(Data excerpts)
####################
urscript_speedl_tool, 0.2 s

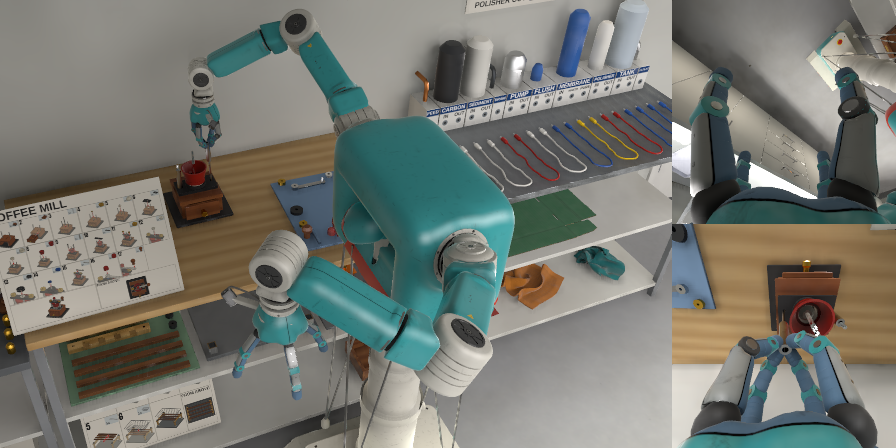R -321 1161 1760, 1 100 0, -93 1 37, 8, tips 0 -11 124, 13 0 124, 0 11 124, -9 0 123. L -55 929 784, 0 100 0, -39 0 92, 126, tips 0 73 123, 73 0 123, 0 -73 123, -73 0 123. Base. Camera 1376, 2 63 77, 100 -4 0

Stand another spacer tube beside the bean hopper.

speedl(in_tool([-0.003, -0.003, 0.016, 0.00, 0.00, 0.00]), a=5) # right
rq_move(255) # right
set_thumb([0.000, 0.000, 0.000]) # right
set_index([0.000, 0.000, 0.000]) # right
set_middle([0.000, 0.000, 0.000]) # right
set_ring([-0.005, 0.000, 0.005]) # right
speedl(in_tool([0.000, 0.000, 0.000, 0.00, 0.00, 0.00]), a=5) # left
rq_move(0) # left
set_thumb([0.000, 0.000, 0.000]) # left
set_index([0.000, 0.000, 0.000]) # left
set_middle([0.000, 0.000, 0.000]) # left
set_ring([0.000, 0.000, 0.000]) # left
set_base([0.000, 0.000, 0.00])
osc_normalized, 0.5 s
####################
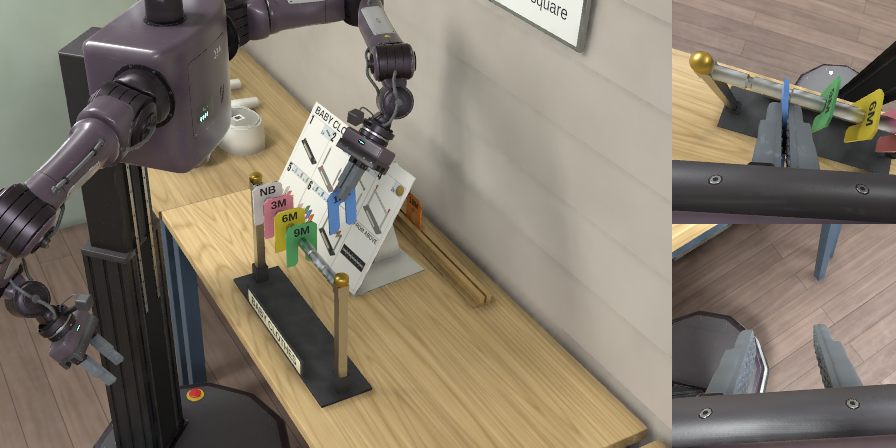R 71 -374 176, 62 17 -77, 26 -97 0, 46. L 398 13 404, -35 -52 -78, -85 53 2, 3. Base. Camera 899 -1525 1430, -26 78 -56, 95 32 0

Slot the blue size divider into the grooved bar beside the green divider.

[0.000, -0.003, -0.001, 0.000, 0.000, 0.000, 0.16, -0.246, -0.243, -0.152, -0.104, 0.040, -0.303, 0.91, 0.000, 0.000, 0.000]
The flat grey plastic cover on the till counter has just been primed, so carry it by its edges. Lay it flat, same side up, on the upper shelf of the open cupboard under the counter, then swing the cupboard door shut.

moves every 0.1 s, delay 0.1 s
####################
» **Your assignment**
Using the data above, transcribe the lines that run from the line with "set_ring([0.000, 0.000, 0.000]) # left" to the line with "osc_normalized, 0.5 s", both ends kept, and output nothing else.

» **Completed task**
set_ring([0.000, 0.000, 0.000]) # left
set_base([0.000, 0.000, 0.00])
osc_normalized, 0.5 s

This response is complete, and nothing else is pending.